Zamora has taught masterclasses and led seminars at universities and conservatories including Harvard University, the University of Oxford, University of Kentucky, and The Juilliard School.

==Sing for Hope==

In 2006, Zamora joined with fellow opera singer and Juilliard graduate Monica Yunus to form Sing For Hope, a New York City-based non-profit organization that brings arts outreach programs to communities in need and provides a network of support for artists who want to give back to their communities. Sing for Hope offers a broad range of arts outreach programming, connecting artists with under-resourced schools, healthcare facilities, and community-based organizations, and presenting projects, such as the 88 Sing for Hope Pianos in parks and public spaces across New York City, to increase arts accessibility.

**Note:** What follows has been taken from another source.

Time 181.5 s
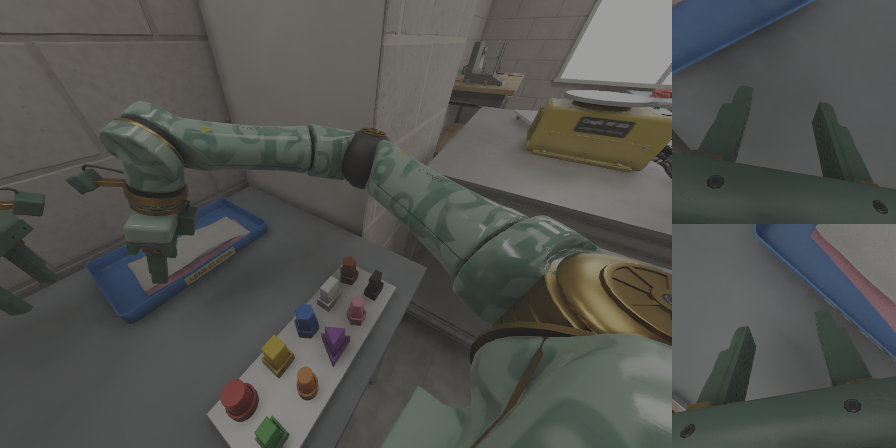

The Sing for Hope model for artist-community engagement traces it roots to the annual AIDS fundraising gala concert that Zamora founded in memory of her late friend, tenor Frank Logan. In 2012, Zamora was featured in the AIDS Quilt Songbook 20th Anniversary Concert in New York City, premiering works by Herschel Garfein, Robert Aldridge, and Scott Gendel. The concert was produced by Sing for Hope to commemorate the classical music world's first organized response to the AIDS crisis.

Sing for Hope puts artist-designed pianos on the streets of New York City for public use. 50 pianos were donated to public schools across the five boroughs in 2017.

==Recognition==
Zamora was named one of CNN's Most Intriguing People in 2010. In 2013, she was named one of the "Top 50 Americans in Philanthropy" by Town and Country Magazine, featured as "New Yorker of the Week" by NY1, and profiled on NBC Latino. Zamora was recognized by the Ladies Home Journal as one of the "16 Women That Made the World Happier." Beginning in 2012, Houston's Mayor Annise Parker presented the Camille Zamora Award to individuals who donate to Bering Omega Community Services for HIV/AIDS research. The annual award, created by the Bering Omega Board of Trustees, has expanded to honor individuals and organizations that make significant contributions to the Houston area community impacted by HIV/AIDS.

Zamora has performed at the United Nations and The Fortune Most Powerful Women Summit. Zamora received a World Harmony Run Torch-Bearer Award in 2010, and has been recognized by the Congressional Hispanic Caucus. In 2016, Zamora was named a Kennedy Center Citizen Artist.